As metodologias ativas de ensino-aprendizagem foram utilizadas como fundamento na elaboração das atividades por entender que a consolidação das práticas de RD, como artefato de cuidado, se dá de forma atrelada à construção de espaços coletivos que visem a compreensão, apropriação e questionamento dos seus pressupostos teórico-metodológicos, conceituais e sobretudo ideológicos por parte dos técnicos, usuários e seus familiares. A existência de ferramentas pedagógicas, a exemplo das que foram utilizadas na experiência relatada, contribui também para que tais políticas sejam pensadas criticamente em função das práticas cotidianas de RD e de suas efemérides.

 

Métodos

Trata-se de uma vivência baseada na pesquisa qualitativa, podendo ser considerada como descritiva, visto que este relato foi elaborado a partir de uma análise crítica sobre a experiência mencionada. Os dados obtidos são produto dos registros feitos pelos 2 (dois) facilitadores (Gustavo Dias - enfermeiro e redutor de danos e Rossana Rameh - Psicóloga e redutora de danos; autores desse relato), compilados em relatório póstumo à experiência.
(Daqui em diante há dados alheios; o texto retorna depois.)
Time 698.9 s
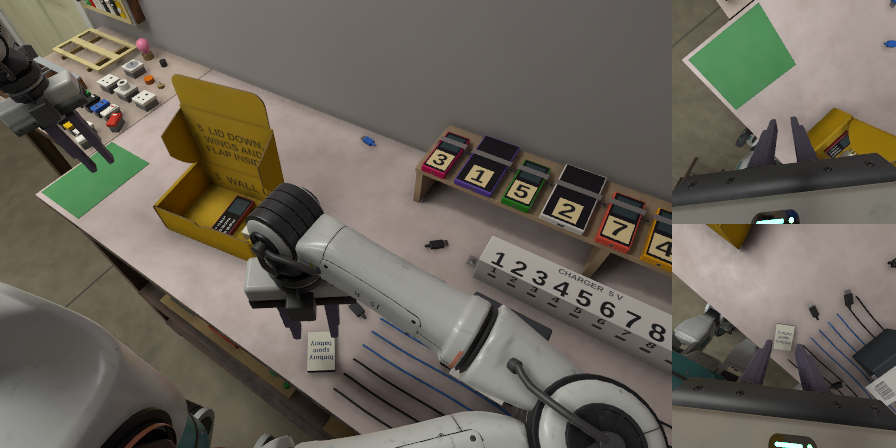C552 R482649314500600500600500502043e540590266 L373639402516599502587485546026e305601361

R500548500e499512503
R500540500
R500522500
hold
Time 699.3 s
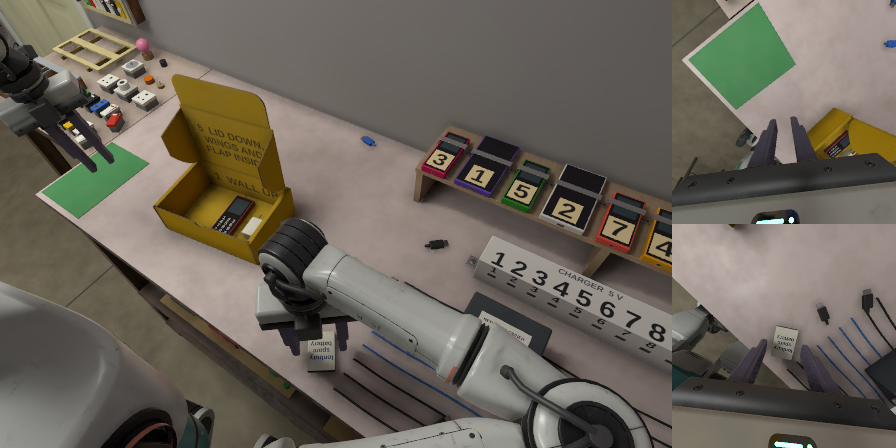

São considerados como resultados, portanto, o plano de curso composto, por sua vez, pelo instrumento denominado de roteiro de atividades tanto em sua versão original, isto é, no formato propositivo, quanto na versão exequível.

Tais resultados foram analisados com base em referenciais que discorrem sobre o uso das metodologias ativas nas práticas de educação em saúde (Collar, 2014), sobre o método e a pedagogia de Paulo Freire (1987, 1989), somados às práticas de redução de danos contempladas pela legislação do Ministério da Saúde através das políticas públicas (Brasil, 2003, 2011, 2015) e com base em referenciais científicos consolidados acerca do tema drogas (Bucher, 1992; Lancetti, 2007, 2015).

A análise dos produtos deu-se em dois momentos distintos. No primeiro momento elas incidiram sobre os elementos que constituem o plano de curso, a elaboração do projeto pedagógico e suas intenções. Em consecução a este momento, deu-se um segundo, no qual as análises foram feitas acerca do conteúdo produzido pelos integrantes do grupo de trabalho, através dos debates, questionamentos, formulação e discussões sobre o tema na perspectiva dos objetivos propostos pela ação. Por fim foi realizada uma avaliação coletiva da ação focada na possibilidade de alinhamento entre os eixos clínico-político e pedagógico embasados nas discussões tecidas pelo grupo. Tal avaliação se deu através das narrativas dos 17 (dezessete) participantes em função de três critérios: metodologia, domínio do tema, e mudança de perspectiva quanto a aplicabilidade das estratégias clínicas e práticas cotidianas. Considerando que se trata de um curso de curta duração, não foi possível a entrada de instrumentais mais elaborados de avaliação.

 

Resultados

O plano original de curso foi norteado pelo projeto pedagógico materializado no roteiro de atividades (Tabela. 1). Considera-se que as experiências pedagógicas vivenciadas por um grupo específico, em contato com uma temática específica, devem incitar entre os atores desse grupo a criação de mecanismos de plasticidade pedagógica para lidar com as possíveis disjunções existentes entre o desejo, as expectativas e as limitações apresentadas pelos próprios atores acerca do conteúdo abordado (Barbosa, Moura, 2013). Disjunções estas que se dão em função da inevitabilidade dos elementos inerentes as relações, que atravessam a experiência e que suscitam modificações imprevisíveis.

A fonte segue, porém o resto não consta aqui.